I was all set to write a nice account last week of how “Ben,” the African asylum seeker we’ve sponsored since late 2019, has come through the process. I hoped to report that he had been granted asylum. Instead, Ben is still in limbo.
There have been so many hurdles along the way. I won’t say what Ben went through that made him flee his country in the first place or what it took for him to escape and, over many months, make his way to the US border via Mexico, then across the border and into one of the ICE detention centers, where we first made contact with him, via proxies and by phone.
He was in detention for nearly six months.

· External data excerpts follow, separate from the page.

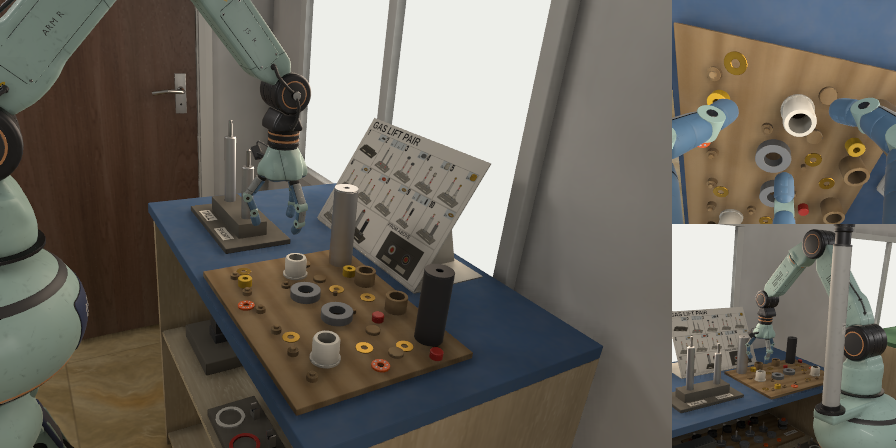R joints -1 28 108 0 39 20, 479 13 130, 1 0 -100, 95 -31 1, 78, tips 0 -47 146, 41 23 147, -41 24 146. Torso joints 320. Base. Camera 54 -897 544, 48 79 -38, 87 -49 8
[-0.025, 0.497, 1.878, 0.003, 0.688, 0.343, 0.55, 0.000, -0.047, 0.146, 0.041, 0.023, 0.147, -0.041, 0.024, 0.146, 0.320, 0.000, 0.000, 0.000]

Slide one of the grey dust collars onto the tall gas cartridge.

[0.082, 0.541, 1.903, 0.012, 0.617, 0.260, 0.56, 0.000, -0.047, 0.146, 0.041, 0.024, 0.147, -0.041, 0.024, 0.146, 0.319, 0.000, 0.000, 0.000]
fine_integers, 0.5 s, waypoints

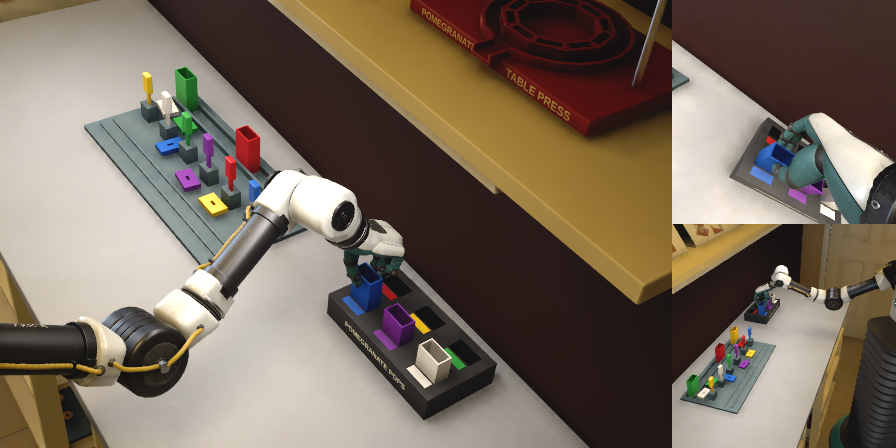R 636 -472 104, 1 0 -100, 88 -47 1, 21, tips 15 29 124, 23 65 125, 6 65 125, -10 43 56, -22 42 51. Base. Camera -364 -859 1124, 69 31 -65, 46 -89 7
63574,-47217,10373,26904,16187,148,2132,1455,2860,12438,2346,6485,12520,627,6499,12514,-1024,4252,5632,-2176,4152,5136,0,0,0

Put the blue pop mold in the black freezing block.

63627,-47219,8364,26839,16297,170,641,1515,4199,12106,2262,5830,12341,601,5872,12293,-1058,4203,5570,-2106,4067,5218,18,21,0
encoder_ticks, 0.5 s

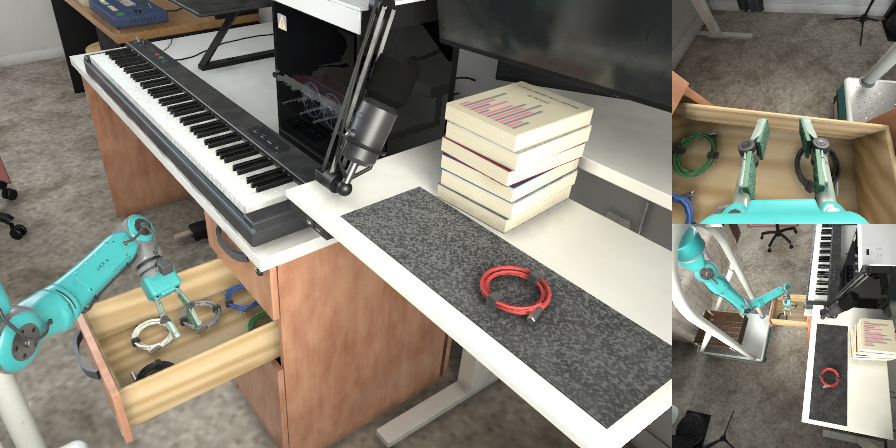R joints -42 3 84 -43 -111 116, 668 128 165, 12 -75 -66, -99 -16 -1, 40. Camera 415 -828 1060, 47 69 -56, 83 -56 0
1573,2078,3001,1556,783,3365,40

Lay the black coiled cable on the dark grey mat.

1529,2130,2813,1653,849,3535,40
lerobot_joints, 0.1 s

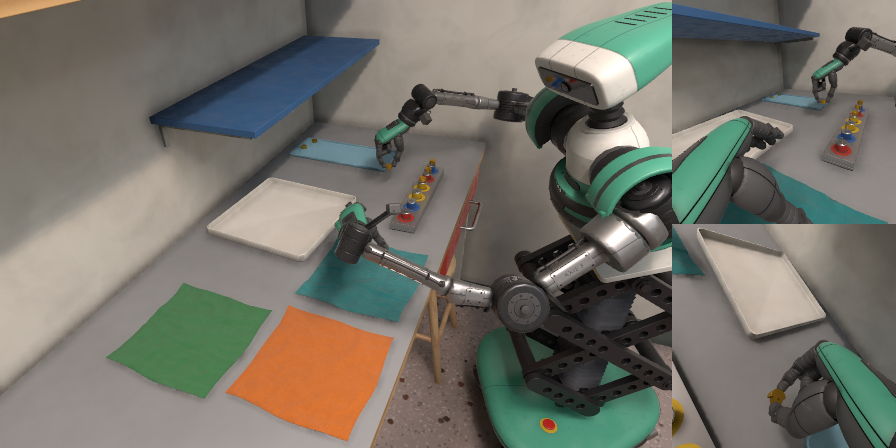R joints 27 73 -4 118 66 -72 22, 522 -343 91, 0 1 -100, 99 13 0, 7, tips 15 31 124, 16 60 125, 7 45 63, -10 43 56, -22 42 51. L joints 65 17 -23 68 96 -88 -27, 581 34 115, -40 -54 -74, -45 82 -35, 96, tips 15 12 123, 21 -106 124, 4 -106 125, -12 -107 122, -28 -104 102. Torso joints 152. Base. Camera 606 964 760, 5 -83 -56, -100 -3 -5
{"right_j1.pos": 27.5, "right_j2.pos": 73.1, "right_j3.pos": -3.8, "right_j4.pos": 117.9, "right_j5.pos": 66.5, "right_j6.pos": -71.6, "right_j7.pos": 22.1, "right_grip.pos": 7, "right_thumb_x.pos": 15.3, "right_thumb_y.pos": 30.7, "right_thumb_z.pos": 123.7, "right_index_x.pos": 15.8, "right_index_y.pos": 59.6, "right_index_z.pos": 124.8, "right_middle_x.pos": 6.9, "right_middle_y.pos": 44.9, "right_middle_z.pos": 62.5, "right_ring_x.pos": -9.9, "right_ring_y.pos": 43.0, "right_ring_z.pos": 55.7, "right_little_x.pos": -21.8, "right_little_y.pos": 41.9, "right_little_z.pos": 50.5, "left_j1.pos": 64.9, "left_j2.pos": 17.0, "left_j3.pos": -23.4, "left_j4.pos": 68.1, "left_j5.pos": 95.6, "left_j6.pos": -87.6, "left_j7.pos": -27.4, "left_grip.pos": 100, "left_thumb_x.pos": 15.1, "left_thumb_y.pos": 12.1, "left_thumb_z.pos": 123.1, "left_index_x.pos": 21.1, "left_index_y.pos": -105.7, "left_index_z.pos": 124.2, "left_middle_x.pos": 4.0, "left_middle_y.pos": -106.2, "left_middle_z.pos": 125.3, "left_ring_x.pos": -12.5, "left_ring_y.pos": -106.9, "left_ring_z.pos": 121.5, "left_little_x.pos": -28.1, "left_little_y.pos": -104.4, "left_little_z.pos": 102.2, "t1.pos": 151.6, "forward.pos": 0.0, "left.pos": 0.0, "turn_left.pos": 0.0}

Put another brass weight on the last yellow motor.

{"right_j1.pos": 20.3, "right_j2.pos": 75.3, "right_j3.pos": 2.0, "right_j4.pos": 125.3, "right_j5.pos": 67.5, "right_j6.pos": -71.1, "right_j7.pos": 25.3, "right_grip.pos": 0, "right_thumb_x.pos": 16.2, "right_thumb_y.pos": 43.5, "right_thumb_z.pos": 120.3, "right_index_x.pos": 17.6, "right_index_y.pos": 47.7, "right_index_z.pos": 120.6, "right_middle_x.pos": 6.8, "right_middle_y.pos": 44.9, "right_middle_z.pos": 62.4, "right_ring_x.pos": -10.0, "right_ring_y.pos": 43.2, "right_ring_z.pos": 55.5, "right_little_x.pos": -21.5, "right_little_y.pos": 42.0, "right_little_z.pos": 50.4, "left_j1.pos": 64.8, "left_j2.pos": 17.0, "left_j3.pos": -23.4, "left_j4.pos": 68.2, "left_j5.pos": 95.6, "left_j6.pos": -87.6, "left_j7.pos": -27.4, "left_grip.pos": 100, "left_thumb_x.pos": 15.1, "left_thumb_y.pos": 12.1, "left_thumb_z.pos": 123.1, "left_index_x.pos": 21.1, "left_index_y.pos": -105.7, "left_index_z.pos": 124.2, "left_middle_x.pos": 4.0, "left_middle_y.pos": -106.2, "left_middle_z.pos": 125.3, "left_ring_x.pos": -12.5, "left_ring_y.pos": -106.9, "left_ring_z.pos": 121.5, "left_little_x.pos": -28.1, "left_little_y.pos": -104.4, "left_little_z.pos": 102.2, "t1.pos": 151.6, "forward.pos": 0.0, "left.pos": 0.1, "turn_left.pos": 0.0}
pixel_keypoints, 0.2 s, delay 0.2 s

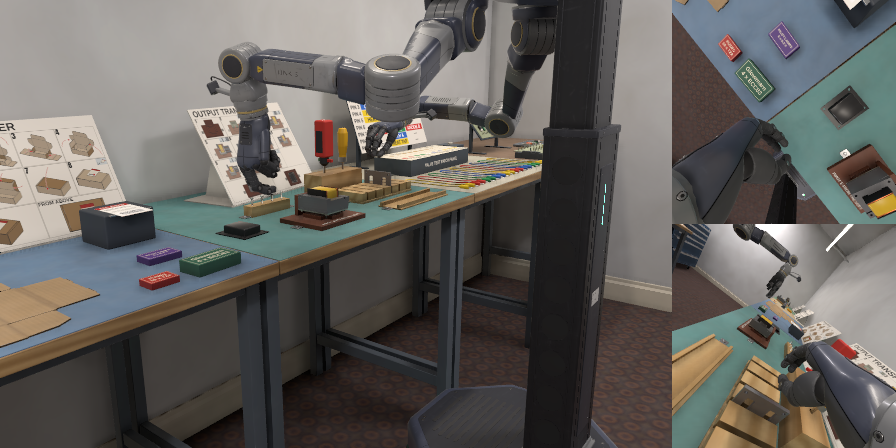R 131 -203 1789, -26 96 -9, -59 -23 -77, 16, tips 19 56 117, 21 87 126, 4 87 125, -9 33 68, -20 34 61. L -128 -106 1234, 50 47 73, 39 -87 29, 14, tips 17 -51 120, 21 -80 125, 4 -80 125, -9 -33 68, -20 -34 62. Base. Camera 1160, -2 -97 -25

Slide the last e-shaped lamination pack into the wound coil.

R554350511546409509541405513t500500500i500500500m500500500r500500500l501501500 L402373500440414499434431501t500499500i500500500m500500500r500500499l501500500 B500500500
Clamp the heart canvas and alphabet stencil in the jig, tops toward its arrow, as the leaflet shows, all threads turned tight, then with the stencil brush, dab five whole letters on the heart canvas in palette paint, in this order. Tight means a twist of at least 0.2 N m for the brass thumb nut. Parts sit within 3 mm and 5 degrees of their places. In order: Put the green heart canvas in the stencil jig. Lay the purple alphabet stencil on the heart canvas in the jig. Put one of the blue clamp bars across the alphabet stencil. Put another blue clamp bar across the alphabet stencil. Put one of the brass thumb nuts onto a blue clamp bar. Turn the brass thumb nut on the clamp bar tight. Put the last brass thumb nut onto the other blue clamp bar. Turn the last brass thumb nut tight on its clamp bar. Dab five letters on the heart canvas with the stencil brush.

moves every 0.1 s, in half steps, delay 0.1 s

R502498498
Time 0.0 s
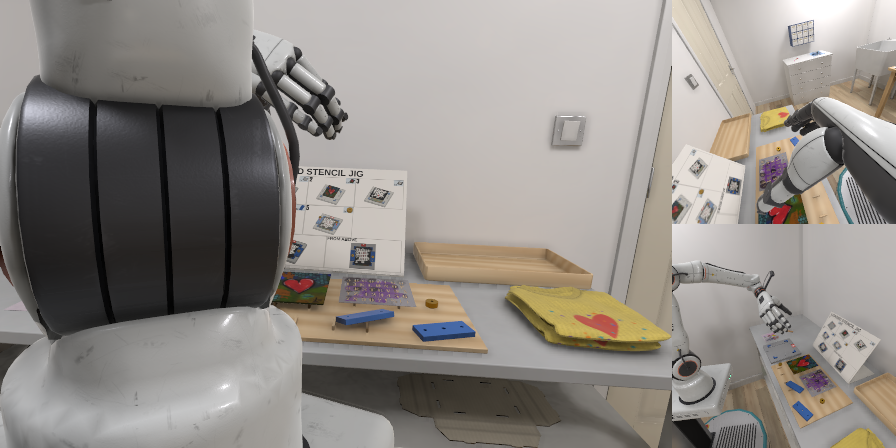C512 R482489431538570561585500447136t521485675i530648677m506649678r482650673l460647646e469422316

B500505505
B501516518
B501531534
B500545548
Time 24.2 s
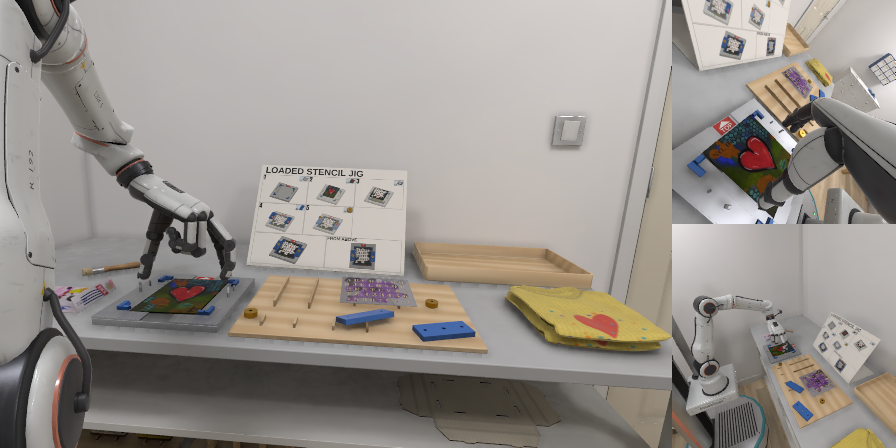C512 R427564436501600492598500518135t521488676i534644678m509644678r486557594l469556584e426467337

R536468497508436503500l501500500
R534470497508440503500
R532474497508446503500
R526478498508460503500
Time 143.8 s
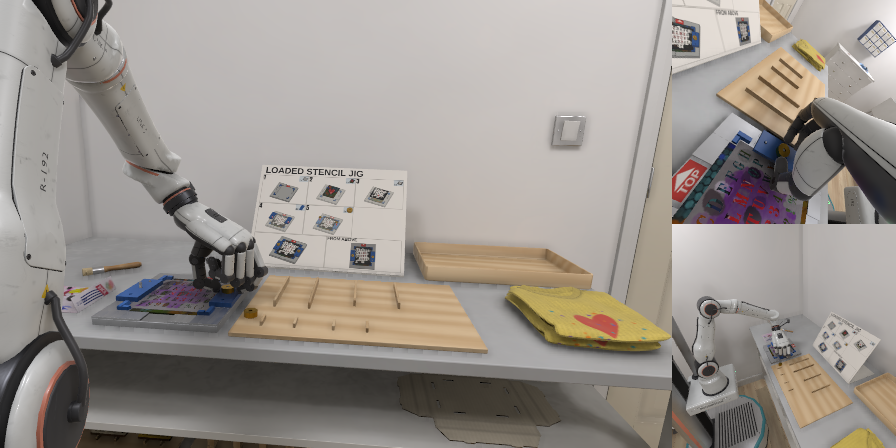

For some it is less, for many it is much longer. For us and for him it seemed interminable, especially as friends he made along the way were released, one by one, until he was the last imprisoned member of a cohort of about 20 from several African countries who were matched with sponsors in our state. The Trump administration was doing its best to stop immigration, one way or another, with a shifting panoply of rule changes and delays.
Ultimately we had to hire an attorney near the detention center and pay unusually high bond to pry him loose.
Then, the weekend after we met Ben at O’Hare airport and welcomed him to our home, the whole country shut down over Covid-19. An already reluctant bureaucracy stopped functioning altogether and Ben fell through cracks that set him back about a year. Social security number, driver’s license, temporary work permit—which he should have been able to obtain within several months–eluded him till mid 2021. By contrast, friends who had been released from detention just weeks before him were legally driving to legitimate jobs as essential workers by the second half of 2020.
But Ben got his social security number. Yay!
He got a job as a patient care assistant. Hooray!
He learned to drive, got his license, and bought a very old car. Woohoo!
And he was able to move out of our house just over a year ago. While we loved the company of Ben and two other asylum seekers during the pandemic, our house is now freed up for hosting frequent visitors.
The last major hurdles for Ben are the actual legal process for obtaining asylum. He is in the hands of pro bono lawyers in a large Chicago firm and the process is more complicated than I can begin to understand, requiring tons of documentation. It is also highly uncertain and subject to potentially enormous delays (often years), depending on whims of overworked judges and a generally overwhelmed system.
So we were delighted to learn that his attorneys were able to obtain a place in the docket for his merit hearing when another case that had been in that slot was delayed. The merit hearing is before an immigration judge and includes questioning by an attorney representing ICE. On the basis of this hearing the judge decides whether or not to grant asylum.
The date was last Wednesday, September 14. The week before, we took Ben to Chicago for a long, face-to-face consultation with his attorneys, whom he had only met by Zoom, to prepare for the hearing. And we took him to Immigration Court on the 14th.
Ben bought a suit for the occasion and was looking dapper. He was a little nervous. We all expected to hear his fate by the end of the day. Could he stay in the USA or would he be ordered back to his country?
He and his attorneys went before the judge only to learn that the ICE attorney had just filed a motion to continue (delay) the case because the government had not had time to prepare. The ICE attorney participated via a bad Zoom connection and I didn’t understand all the legalese but apparently the excuse was that Ben’s case had been misfiled and confused with the case that had previously been in that time slot.
The judge felt obliged to grant the continuance but promised that she would try to find another slot in her busy schedule as soon as possible. Maybe six weeks or so?
Meanwhile, Ben is still in limbo—neither illegal nor fully legal. Maybe it was a good dry run. Maybe the judge will remember him kindly. Maybe the government will get its act together next time. Maybe things will go his way.
And this is just one immigrant story among hundreds of thousands.